Almost all this equipment would stay here, for the labour of carrying it back was unthinkable—in fact, impossible. There were times when Commander Norton felt an irrational shame at leaving so much human litter in this strangely immaculate place. When they finally departed, he was prepared to sacrifice some of their precious time to leave everything in good order. Improbable though it was, perhaps millions of years hence, when Rama shot through some other star system, it might have visitors again. He would like to give them a good impression of Earth.

Meanwhile, he had a rather more immediate problem. During the last twenty-four hours he had received almost identical messages from both Mars and Earth. It seemed an odd coincidence; perhaps they had been commiserating with each other, as wives who lived safely on different planets were liable to do under sufficient provocation. Rather pointedly, they had reminded him that even though he was now a great hero, he still had family responsibilities.
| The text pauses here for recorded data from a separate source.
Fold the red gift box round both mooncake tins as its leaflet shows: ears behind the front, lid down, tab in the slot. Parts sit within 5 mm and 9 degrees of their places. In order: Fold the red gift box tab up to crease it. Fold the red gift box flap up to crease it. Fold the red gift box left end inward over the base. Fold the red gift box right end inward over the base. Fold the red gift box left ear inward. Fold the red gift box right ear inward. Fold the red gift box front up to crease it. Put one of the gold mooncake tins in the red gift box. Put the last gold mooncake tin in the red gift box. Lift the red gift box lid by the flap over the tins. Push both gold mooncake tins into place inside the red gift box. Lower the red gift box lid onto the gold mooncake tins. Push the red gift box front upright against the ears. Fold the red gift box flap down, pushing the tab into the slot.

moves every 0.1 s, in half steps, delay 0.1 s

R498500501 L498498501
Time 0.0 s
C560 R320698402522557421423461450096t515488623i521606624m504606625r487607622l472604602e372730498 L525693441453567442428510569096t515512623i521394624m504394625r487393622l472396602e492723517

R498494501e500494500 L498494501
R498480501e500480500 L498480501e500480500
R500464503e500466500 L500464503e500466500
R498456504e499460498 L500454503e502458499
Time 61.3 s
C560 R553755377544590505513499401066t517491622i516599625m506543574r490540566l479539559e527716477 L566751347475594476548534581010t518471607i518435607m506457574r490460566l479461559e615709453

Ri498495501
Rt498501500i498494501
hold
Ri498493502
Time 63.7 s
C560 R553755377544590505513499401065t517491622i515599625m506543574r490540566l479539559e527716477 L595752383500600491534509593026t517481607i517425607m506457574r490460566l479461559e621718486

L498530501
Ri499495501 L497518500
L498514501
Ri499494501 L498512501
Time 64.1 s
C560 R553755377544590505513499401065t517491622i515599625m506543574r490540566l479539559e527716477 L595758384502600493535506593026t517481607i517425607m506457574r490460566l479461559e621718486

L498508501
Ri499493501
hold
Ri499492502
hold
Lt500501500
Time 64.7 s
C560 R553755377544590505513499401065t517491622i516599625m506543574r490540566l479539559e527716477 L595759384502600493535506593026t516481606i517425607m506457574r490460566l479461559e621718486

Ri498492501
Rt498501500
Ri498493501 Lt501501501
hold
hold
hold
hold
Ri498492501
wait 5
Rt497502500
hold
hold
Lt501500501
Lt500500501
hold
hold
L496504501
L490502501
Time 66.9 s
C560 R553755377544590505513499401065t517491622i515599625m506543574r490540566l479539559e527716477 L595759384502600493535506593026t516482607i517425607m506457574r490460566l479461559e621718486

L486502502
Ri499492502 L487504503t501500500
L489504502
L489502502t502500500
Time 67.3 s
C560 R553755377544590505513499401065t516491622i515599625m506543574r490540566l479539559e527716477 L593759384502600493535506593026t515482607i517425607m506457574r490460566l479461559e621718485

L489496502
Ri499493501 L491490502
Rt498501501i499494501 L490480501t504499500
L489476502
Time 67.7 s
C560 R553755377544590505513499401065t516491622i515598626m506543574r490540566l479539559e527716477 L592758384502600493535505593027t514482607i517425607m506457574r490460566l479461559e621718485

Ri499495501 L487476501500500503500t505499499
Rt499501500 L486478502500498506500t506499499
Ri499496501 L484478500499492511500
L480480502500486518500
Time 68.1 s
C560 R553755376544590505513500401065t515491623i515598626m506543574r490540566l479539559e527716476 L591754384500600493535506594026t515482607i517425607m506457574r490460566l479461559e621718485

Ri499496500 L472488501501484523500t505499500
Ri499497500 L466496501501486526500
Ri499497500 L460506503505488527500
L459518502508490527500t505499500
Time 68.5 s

The Commander picked up a collapsible chair, and walked out of the pool of light into the darkness surrounding the camp. It was the only way he could get any privacy, and he could also think better away from the turmoil. Deliberately turning his back on the organized confusion behind him, he began to speak into the recorder slung around his neck.

“Original for personal file, dupes to Mars and Earth. Hello, darling—yes, I know I’ve been a lousy correspondent, but I haven’t been aboard ship for a week. Apart from a skeleton crew, we’re all camping inside Rama, at the foot of the stairway we’ve christened Alpha.”

“I have three parties out now, scouting the plain, but we’ve made disappointingly slow progress, because everything has to be done on foot. If only we had some means of transport! I’d be very happy to settle for a few electric bicycles… they’d be perfect for the job.”

“You’ve met my medical officer, Surgeon-Commander Ernst—” He paused uncertainly; Laura had met one of his wives, but which? Better cut that out.

Erasing the sentence, he began again.

“My MO, Surgeon-Commander Ernst, led the first group to reach the Cylindrical Sea, fifteen kilometres from here. She found that it was frozen water, as we’d expected—but you wouldn’t want to drink it. Dr. Ernst says it’s a dilute organic soup, containing traces of almost any carbon compound you care to name, as well as phosphates and nitrates and dozens of metallic salts. There’s not the slightest sign of life—not even any dead micro-organisms. So we still know nothing about the biochemistry of the Ramans… though it was probably not wildly different from ours.”